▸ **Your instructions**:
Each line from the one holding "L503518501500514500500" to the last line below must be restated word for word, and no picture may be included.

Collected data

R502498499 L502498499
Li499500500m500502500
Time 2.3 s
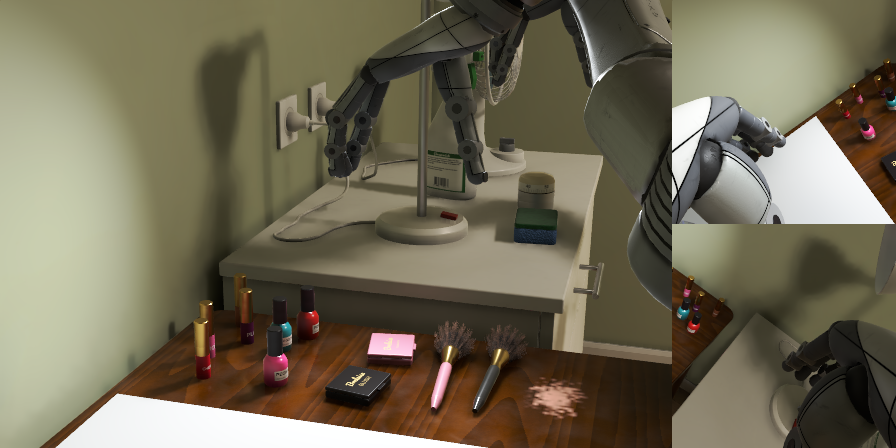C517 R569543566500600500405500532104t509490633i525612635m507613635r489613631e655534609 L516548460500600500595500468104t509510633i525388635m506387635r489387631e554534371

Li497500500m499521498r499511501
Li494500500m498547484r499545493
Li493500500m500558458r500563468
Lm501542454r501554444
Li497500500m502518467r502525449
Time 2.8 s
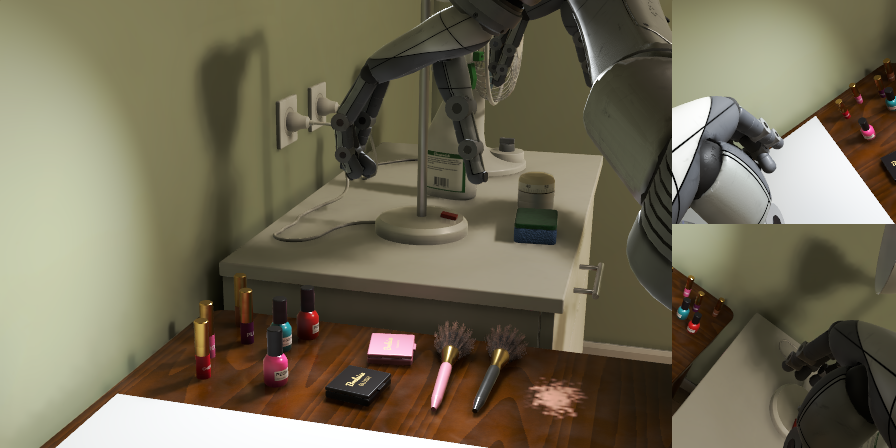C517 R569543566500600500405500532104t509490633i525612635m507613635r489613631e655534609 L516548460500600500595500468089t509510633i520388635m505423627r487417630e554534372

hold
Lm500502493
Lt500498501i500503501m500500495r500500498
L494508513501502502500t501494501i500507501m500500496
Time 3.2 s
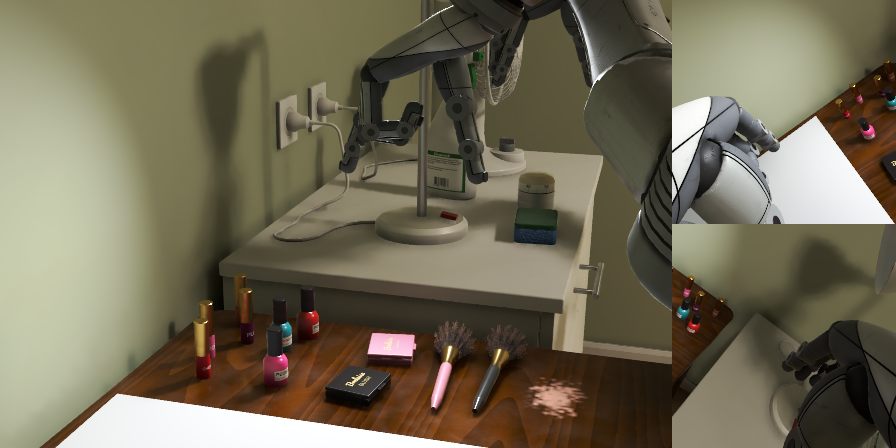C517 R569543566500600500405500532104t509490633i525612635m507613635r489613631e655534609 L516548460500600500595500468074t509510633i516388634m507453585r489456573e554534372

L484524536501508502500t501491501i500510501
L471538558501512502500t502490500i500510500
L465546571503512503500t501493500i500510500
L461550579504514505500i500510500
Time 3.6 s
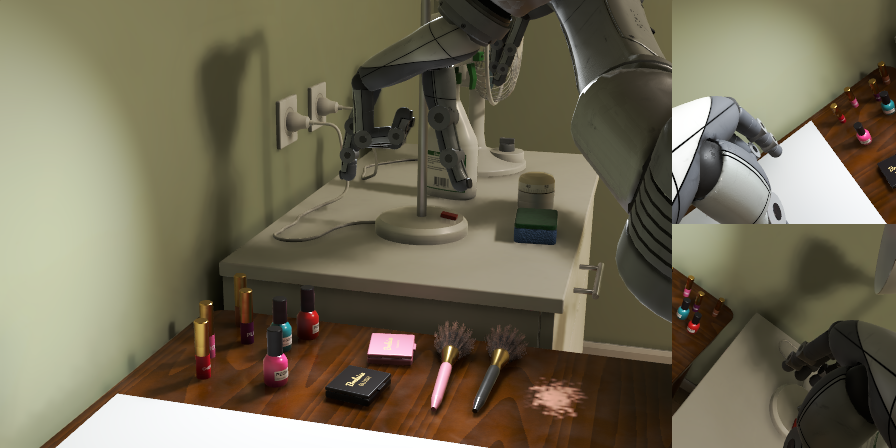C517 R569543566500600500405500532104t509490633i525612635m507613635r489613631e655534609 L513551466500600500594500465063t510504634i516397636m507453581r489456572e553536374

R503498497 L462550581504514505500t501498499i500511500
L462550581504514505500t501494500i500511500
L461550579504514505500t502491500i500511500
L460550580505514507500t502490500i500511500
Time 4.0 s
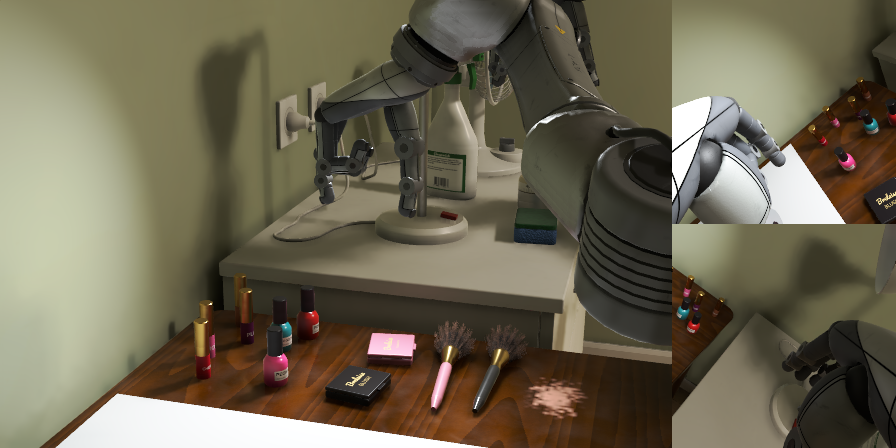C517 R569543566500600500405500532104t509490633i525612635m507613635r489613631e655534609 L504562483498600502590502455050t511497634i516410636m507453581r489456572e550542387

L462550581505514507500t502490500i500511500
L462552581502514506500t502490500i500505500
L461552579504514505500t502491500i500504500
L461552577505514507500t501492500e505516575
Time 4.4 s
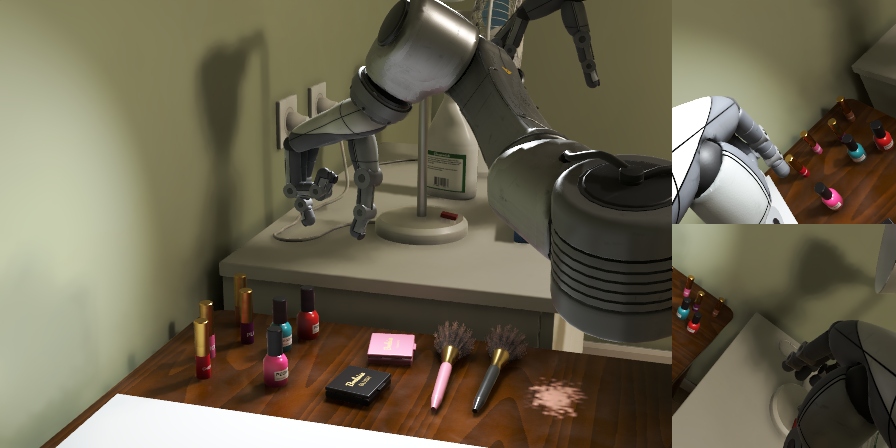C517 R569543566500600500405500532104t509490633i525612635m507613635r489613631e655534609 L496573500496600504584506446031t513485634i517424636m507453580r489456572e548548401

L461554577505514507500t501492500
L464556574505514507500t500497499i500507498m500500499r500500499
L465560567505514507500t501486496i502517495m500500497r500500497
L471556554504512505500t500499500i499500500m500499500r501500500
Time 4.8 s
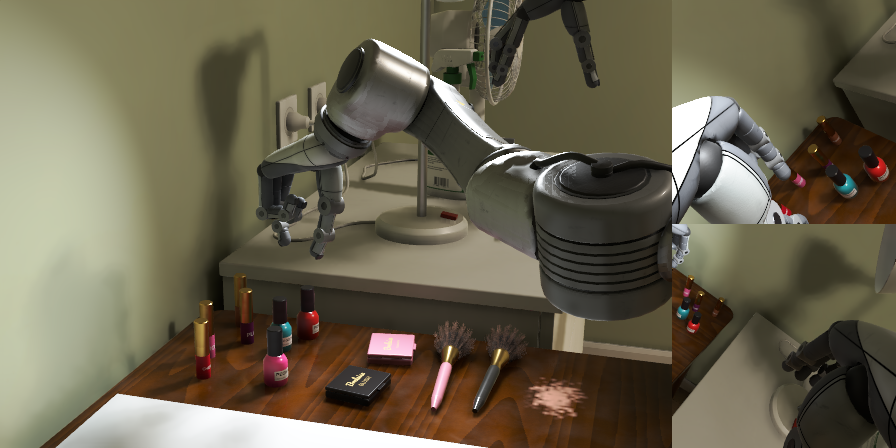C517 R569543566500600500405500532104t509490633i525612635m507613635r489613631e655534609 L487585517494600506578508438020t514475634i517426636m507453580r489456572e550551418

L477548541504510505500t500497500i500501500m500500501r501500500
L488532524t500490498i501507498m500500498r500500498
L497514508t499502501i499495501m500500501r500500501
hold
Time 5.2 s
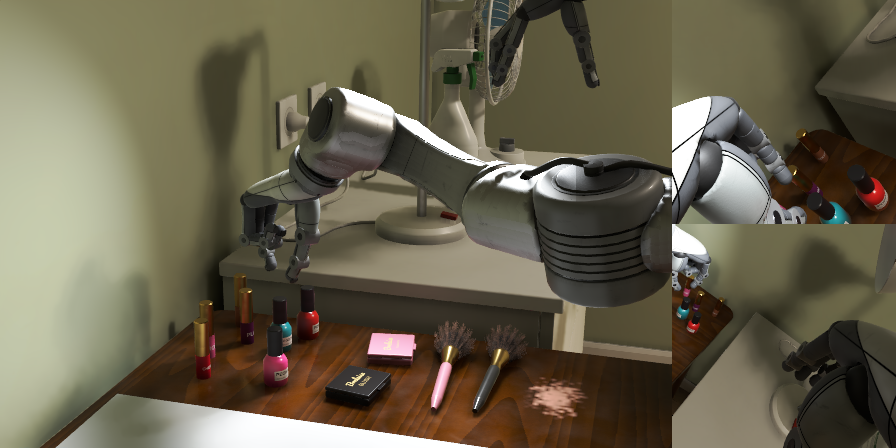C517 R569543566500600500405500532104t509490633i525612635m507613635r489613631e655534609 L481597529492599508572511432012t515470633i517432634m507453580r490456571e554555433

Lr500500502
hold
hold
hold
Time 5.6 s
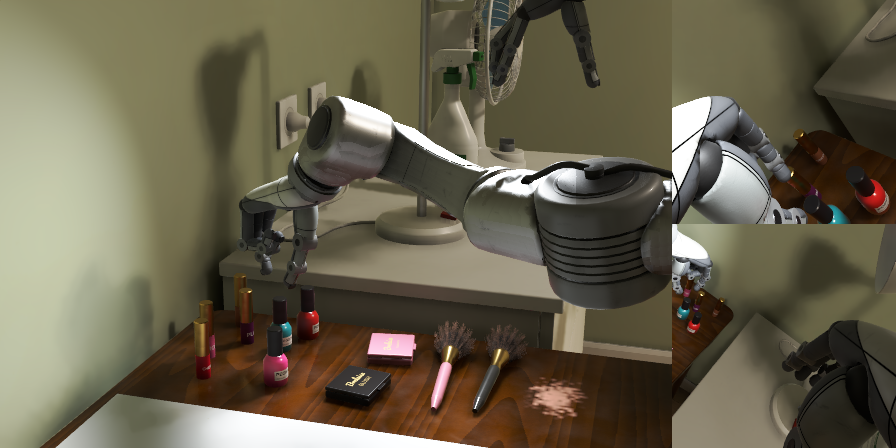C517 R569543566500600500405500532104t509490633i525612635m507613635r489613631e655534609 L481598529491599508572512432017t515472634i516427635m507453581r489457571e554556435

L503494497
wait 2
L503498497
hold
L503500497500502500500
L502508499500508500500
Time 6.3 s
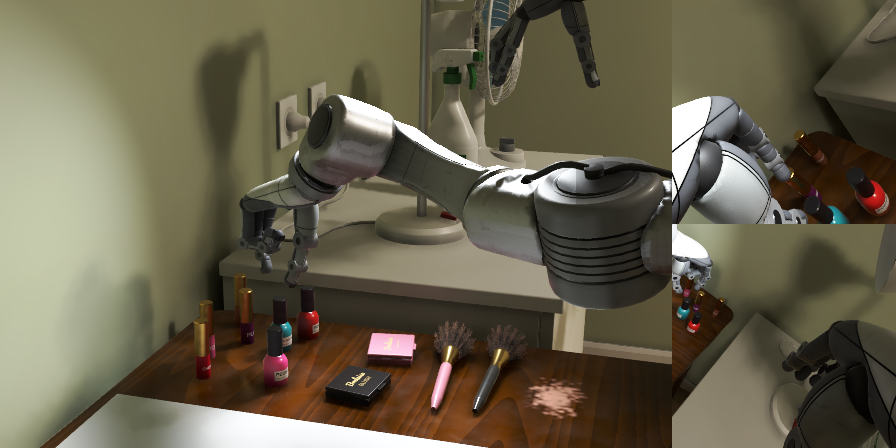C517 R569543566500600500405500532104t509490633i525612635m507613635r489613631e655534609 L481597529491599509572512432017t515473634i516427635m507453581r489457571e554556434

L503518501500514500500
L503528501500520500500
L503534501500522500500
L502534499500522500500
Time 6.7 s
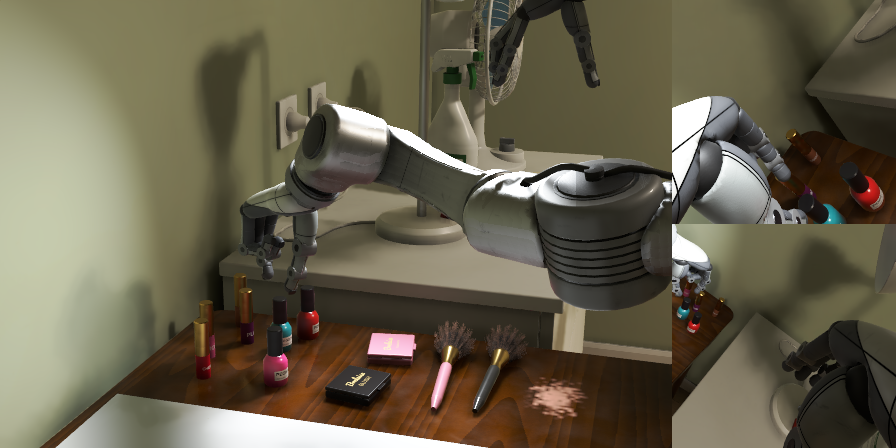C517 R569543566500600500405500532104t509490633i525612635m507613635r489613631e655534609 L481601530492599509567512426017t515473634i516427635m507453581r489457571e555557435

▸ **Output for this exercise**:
L503518501500514500500
L503528501500520500500
L503534501500522500500
L502534499500522500500
Time 6.7 s
C517 R569543566500600500405500532104t509490633i525612635m507613635r489613631e655534609 L481601530492599509567512426017t515473634i516427635m507453581r489457571e555557435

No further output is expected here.